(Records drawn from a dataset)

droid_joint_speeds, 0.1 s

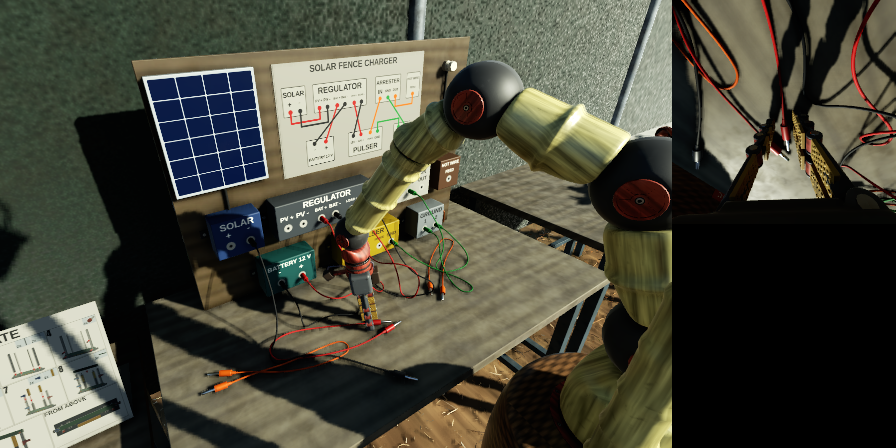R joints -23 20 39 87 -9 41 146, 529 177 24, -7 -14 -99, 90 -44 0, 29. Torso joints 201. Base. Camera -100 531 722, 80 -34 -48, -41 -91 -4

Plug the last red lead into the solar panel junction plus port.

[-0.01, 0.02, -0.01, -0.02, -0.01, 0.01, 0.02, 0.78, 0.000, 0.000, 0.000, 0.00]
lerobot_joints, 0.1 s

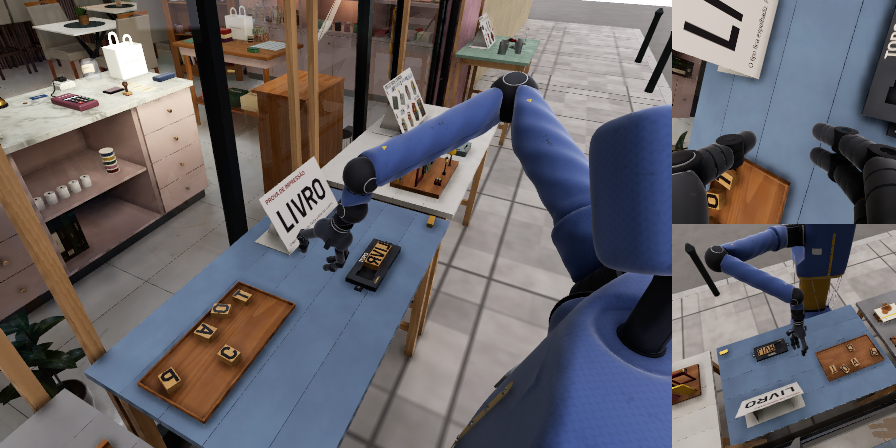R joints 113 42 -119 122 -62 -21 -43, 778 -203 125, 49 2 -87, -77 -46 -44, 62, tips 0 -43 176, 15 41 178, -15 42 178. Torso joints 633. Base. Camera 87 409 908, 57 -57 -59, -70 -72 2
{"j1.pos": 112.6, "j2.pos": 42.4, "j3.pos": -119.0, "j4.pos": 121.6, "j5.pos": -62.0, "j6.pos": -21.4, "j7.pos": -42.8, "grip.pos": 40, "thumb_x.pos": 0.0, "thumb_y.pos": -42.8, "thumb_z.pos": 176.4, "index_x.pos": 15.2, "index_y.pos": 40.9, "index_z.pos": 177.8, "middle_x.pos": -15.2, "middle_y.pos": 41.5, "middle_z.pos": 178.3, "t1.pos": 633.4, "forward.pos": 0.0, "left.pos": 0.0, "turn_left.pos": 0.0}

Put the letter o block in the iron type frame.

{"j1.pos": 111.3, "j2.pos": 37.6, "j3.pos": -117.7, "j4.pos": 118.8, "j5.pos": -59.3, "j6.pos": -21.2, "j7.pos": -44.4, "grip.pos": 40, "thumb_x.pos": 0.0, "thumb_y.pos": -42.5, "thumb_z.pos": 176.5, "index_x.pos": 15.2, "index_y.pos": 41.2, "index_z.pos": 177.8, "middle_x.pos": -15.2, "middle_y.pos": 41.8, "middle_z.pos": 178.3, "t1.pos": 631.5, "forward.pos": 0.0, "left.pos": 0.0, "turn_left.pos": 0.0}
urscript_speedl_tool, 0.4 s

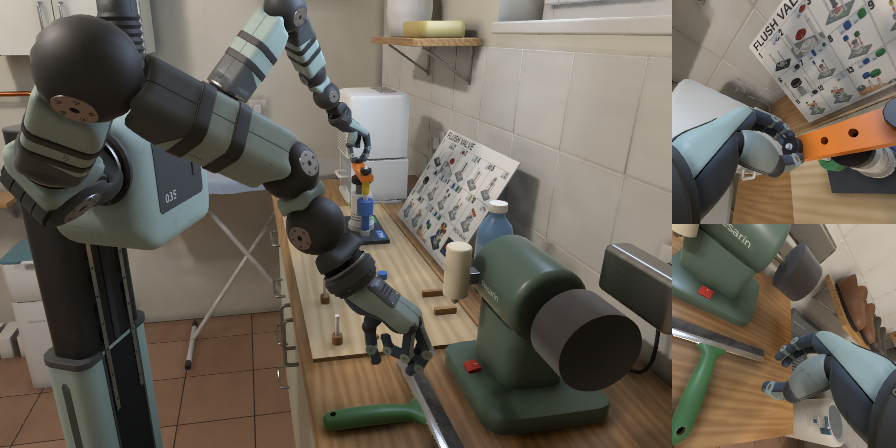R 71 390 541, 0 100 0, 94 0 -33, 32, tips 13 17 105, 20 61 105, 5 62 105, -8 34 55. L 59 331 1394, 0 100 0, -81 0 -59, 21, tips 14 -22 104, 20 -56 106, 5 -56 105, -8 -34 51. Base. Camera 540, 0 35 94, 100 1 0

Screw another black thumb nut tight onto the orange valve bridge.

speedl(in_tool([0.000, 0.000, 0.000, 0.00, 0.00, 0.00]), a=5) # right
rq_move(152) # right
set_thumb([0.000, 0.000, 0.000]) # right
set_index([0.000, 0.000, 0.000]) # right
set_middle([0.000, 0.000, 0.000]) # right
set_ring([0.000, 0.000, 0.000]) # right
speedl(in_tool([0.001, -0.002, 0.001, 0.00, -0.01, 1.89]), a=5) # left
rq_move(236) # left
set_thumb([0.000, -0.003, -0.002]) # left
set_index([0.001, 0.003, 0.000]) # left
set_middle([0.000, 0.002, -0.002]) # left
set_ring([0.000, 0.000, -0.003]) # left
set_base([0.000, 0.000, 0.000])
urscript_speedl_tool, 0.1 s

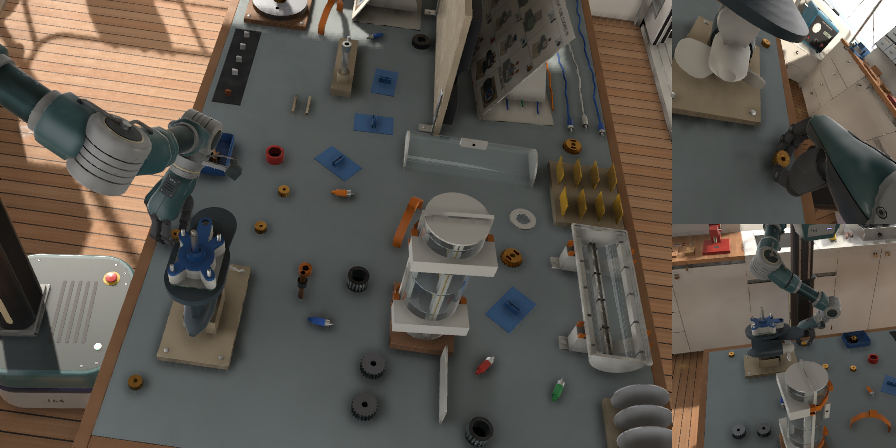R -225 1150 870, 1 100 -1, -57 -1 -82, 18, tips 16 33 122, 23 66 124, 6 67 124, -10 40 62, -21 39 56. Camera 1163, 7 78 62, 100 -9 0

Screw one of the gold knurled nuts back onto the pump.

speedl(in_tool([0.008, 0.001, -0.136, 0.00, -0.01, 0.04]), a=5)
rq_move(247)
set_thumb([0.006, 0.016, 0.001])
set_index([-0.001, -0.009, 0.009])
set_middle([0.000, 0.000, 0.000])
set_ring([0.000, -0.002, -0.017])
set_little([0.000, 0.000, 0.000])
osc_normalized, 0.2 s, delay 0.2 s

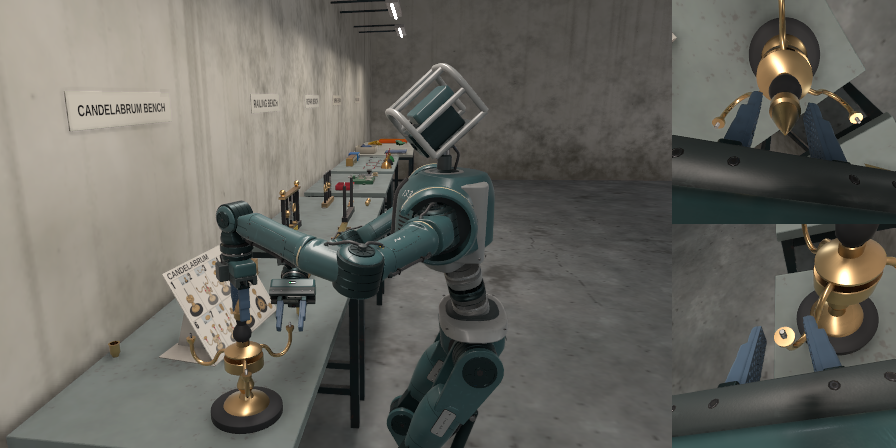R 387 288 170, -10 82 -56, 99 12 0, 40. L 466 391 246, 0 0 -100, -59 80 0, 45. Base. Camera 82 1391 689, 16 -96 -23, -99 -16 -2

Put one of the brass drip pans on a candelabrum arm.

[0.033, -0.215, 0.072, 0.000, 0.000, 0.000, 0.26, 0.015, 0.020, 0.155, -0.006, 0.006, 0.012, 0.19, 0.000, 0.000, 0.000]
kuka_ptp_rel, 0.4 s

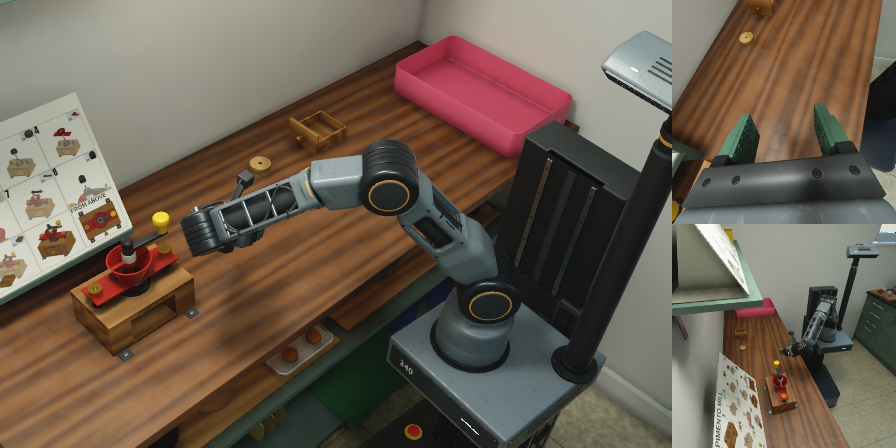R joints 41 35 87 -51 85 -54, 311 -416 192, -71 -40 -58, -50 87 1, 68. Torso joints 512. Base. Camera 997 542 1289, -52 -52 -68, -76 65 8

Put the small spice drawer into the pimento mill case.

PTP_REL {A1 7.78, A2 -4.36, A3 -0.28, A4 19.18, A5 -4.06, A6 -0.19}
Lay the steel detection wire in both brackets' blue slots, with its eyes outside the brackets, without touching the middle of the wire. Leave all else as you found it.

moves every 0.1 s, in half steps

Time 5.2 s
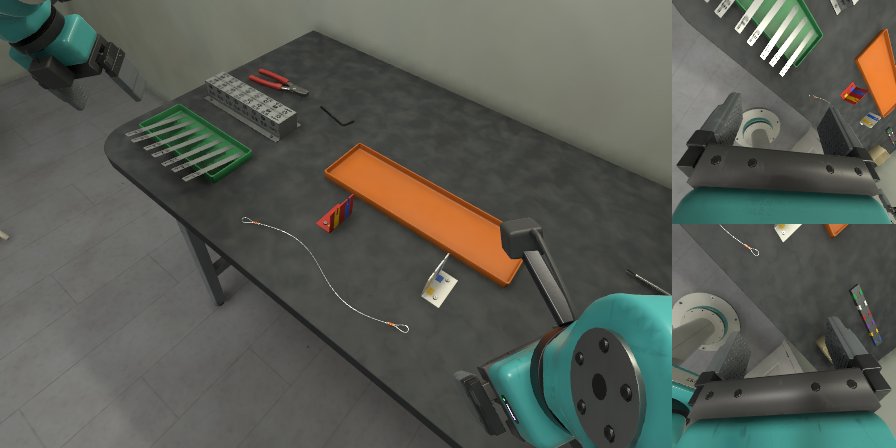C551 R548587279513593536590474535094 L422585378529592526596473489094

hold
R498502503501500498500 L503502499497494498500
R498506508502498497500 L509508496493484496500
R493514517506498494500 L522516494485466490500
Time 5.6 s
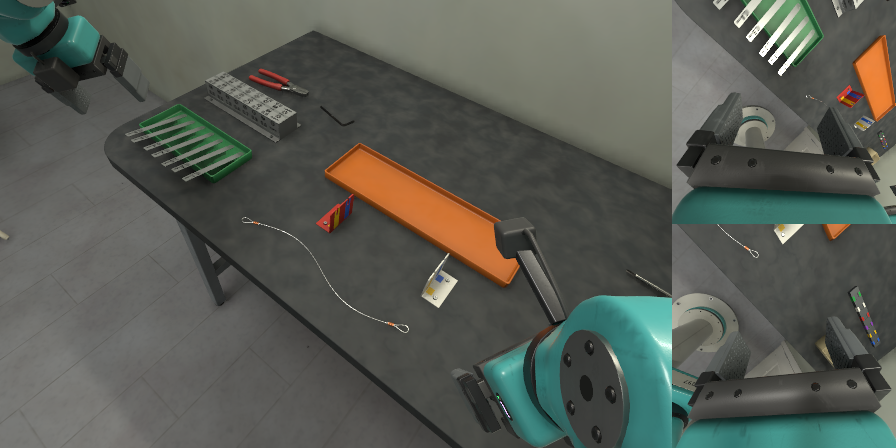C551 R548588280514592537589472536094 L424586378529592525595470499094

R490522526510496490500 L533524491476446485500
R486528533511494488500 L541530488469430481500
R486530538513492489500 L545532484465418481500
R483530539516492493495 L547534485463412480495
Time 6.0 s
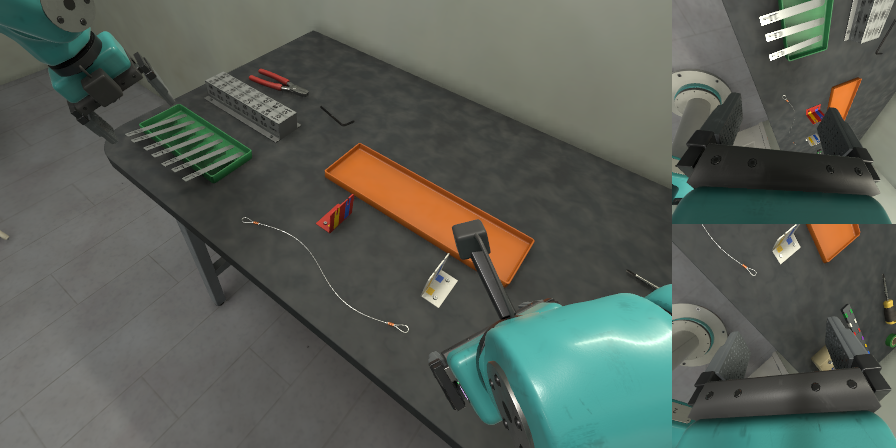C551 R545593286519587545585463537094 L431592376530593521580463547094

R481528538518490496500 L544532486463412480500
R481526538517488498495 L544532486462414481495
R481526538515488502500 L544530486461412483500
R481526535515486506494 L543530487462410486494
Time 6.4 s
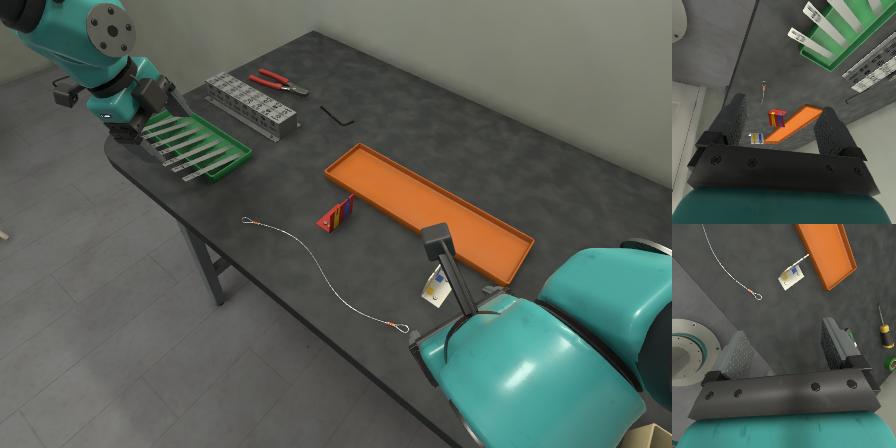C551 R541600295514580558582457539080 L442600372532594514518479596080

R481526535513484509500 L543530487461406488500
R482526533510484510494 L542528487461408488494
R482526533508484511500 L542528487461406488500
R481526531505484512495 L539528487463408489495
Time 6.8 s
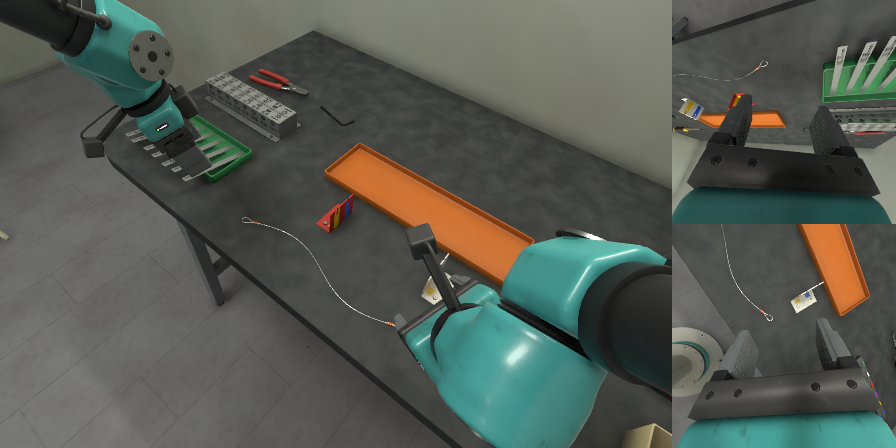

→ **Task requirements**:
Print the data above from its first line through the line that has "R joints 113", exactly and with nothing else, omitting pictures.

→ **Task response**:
droid_joint_speeds, 0.1 s

R joints -23 20 39 87 -9 41 146, 529 177 24, -7 -14 -99, 90 -44 0, 29. Torso joints 201. Base. Camera -100 531 722, 80 -34 -48, -41 -91 -4

Plug the last red lead into the solar panel junction plus port.

[-0.01, 0.02, -0.01, -0.02, -0.01, 0.01, 0.02, 0.78, 0.000, 0.000, 0.000, 0.00]
lerobot_joints, 0.1 s

R joints 113 42 -119 122 -62 -21 -43, 778 -203 125, 49 2 -87, -77 -46 -44, 62, tips 0 -43 176, 15 41 178, -15 42 178. Torso joints 633. Base. Camera 87 409 908, 57 -57 -59, -70 -72 2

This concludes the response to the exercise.